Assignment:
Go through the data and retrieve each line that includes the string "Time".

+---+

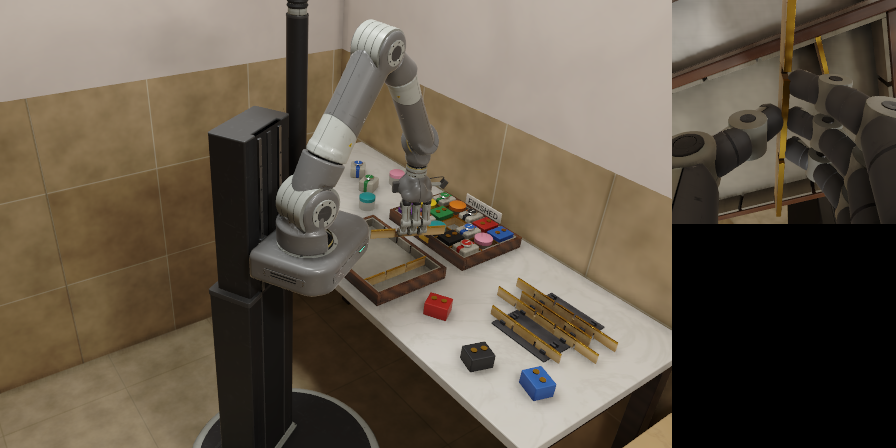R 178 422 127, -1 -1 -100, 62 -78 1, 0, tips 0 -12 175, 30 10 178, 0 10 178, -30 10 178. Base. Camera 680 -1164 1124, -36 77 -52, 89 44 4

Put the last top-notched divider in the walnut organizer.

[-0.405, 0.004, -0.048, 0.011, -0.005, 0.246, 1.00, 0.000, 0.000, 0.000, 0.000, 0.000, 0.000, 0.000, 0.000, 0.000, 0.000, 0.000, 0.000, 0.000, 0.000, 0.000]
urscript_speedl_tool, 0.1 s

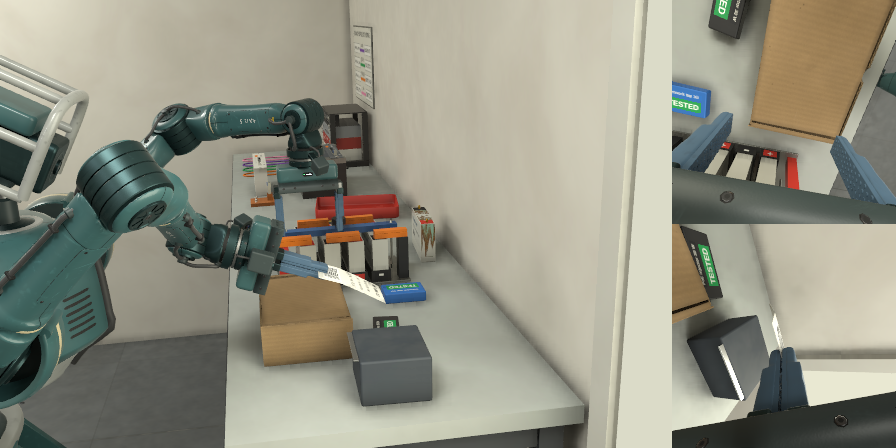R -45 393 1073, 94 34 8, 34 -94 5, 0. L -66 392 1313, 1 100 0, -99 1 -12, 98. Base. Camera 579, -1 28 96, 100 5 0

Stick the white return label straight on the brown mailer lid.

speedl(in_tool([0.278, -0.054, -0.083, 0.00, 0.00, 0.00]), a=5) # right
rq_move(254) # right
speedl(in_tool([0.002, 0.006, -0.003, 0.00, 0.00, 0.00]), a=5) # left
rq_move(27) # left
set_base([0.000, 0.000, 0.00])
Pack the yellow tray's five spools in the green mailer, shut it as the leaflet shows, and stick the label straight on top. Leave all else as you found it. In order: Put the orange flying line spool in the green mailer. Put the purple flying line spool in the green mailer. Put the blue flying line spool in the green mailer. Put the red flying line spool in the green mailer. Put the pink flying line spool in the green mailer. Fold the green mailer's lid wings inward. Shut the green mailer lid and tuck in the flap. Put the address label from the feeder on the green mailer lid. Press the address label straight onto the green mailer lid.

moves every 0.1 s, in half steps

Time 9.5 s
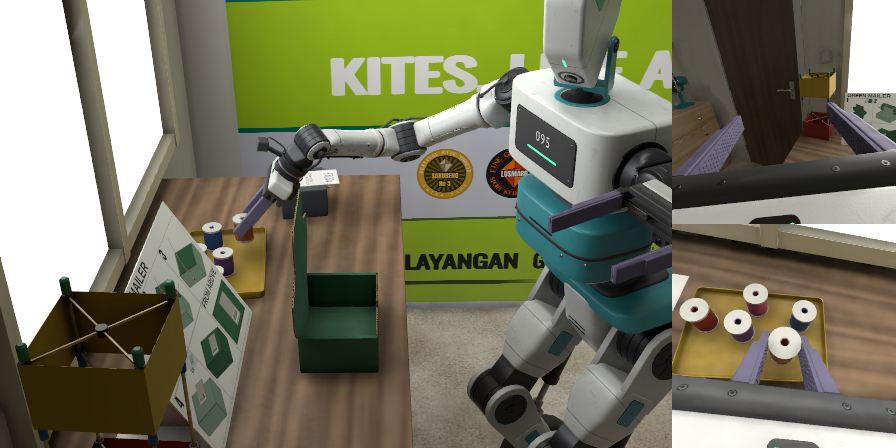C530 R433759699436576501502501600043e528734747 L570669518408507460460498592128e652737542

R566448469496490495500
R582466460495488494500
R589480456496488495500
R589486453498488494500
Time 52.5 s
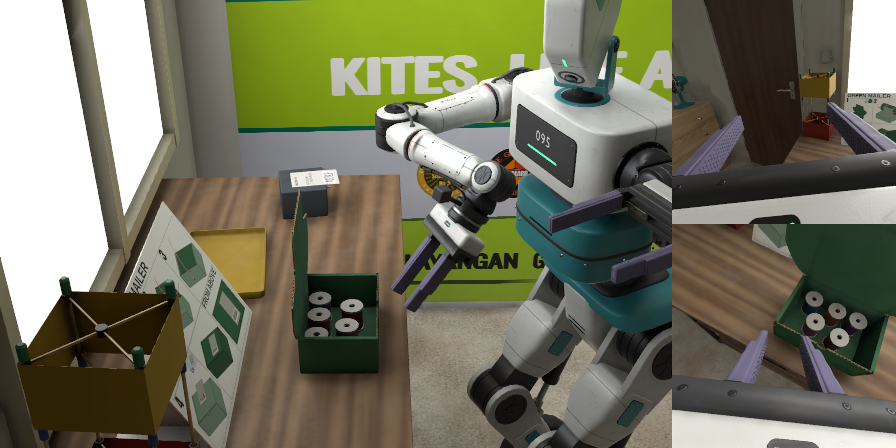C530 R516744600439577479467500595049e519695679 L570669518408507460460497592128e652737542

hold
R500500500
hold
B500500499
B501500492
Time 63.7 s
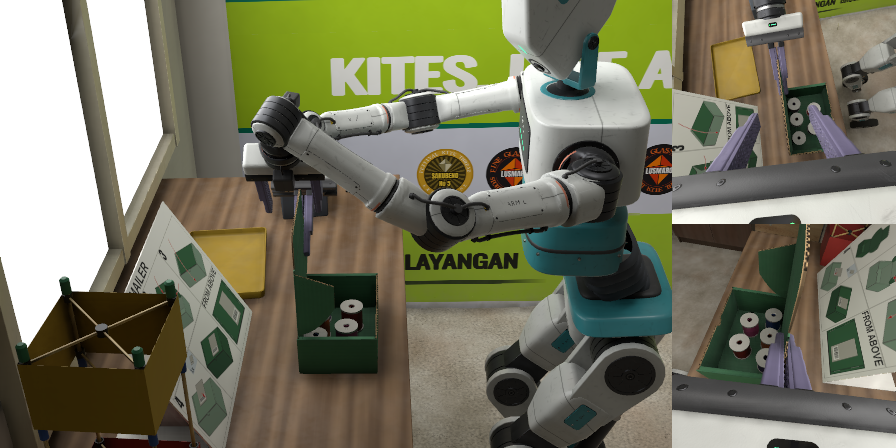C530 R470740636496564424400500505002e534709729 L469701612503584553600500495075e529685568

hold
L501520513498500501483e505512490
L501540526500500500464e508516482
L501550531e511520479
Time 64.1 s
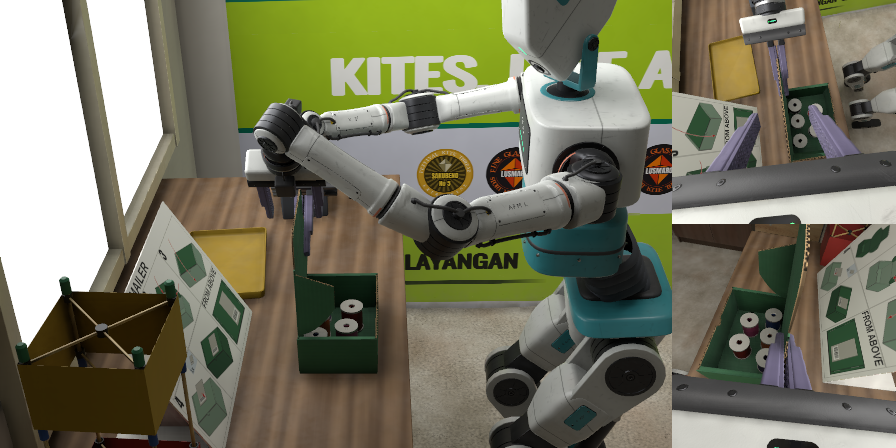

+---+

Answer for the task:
Time 9.5 s
Time 52.5 s
Time 63.7 s
Time 64.1 s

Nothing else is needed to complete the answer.